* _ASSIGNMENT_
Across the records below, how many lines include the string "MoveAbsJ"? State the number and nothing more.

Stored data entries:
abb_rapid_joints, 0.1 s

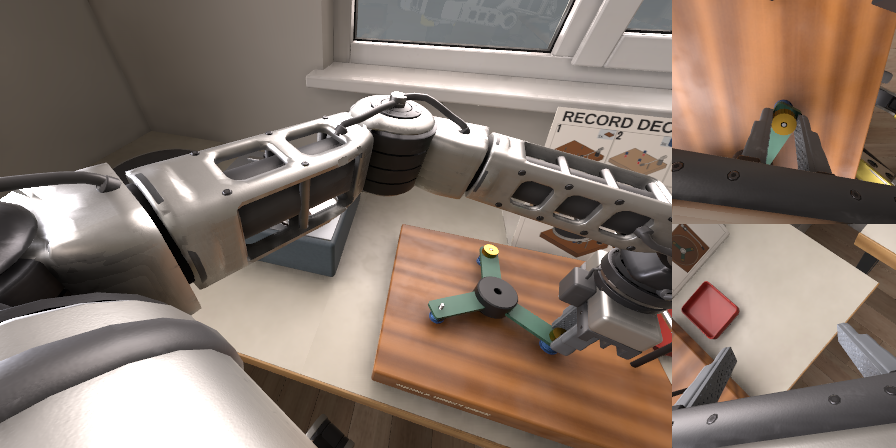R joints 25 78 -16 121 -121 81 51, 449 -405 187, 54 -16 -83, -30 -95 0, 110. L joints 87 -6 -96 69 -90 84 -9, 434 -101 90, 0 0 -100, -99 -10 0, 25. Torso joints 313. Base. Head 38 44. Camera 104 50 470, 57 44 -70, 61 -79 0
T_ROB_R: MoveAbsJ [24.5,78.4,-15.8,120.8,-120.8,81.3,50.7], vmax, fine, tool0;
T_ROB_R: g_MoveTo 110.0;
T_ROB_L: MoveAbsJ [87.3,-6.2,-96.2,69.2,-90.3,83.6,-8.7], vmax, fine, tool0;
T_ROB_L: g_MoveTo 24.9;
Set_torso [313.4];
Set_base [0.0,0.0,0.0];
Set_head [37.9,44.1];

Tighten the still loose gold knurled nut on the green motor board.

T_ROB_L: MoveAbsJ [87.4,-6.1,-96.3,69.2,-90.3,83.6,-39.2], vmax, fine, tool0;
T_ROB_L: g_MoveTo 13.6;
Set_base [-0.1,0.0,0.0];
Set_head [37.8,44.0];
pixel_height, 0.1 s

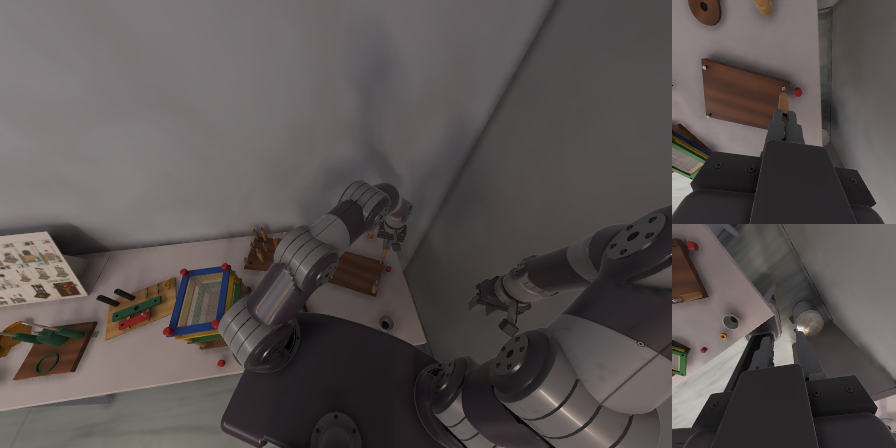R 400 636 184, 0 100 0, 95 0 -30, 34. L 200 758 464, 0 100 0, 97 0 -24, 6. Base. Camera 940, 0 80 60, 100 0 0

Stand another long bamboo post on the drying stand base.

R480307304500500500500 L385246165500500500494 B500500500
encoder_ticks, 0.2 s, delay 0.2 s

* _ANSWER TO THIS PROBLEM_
3